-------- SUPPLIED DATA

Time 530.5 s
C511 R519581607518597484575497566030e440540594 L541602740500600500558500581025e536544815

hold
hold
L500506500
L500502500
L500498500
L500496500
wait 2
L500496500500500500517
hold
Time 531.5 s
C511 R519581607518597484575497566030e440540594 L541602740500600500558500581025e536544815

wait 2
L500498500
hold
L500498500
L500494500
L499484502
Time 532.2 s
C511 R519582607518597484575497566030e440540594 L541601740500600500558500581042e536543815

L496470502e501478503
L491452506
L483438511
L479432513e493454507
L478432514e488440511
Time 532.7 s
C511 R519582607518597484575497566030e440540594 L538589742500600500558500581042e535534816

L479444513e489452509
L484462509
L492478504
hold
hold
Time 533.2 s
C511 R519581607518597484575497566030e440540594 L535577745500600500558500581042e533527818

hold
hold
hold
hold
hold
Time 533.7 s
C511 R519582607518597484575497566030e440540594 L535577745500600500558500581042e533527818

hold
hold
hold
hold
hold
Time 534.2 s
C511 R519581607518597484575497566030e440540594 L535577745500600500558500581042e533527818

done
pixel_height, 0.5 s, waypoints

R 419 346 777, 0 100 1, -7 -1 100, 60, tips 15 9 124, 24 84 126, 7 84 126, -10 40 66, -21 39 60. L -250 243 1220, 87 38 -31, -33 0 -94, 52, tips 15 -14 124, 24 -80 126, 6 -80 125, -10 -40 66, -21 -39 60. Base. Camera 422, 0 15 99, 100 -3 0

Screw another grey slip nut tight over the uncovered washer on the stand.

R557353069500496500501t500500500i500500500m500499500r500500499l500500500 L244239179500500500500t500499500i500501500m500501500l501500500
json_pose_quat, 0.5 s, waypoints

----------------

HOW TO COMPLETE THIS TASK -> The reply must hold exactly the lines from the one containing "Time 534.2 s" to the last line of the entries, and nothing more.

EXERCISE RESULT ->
Time 534.2 s
C511 R519581607518597484575497566030e440540594 L535577745500600500558500581042e533527818

done
pixel_height, 0.5 s, waypoints

R 419 346 777, 0 100 1, -7 -1 100, 60, tips 15 9 124, 24 84 126, 7 84 126, -10 40 66, -21 39 60. L -250 243 1220, 87 38 -31, -33 0 -94, 52, tips 15 -14 124, 24 -80 126, 6 -80 125, -10 -40 66, -21 -39 60. Base. Camera 422, 0 15 99, 100 -3 0

Screw another grey slip nut tight over the uncovered washer on the stand.

R557353069500496500501t500500500i500500500m500499500r500500499l500500500 L244239179500500500500t500499500i500501500m500501500l501500500
json_pose_quat, 0.5 s, waypoints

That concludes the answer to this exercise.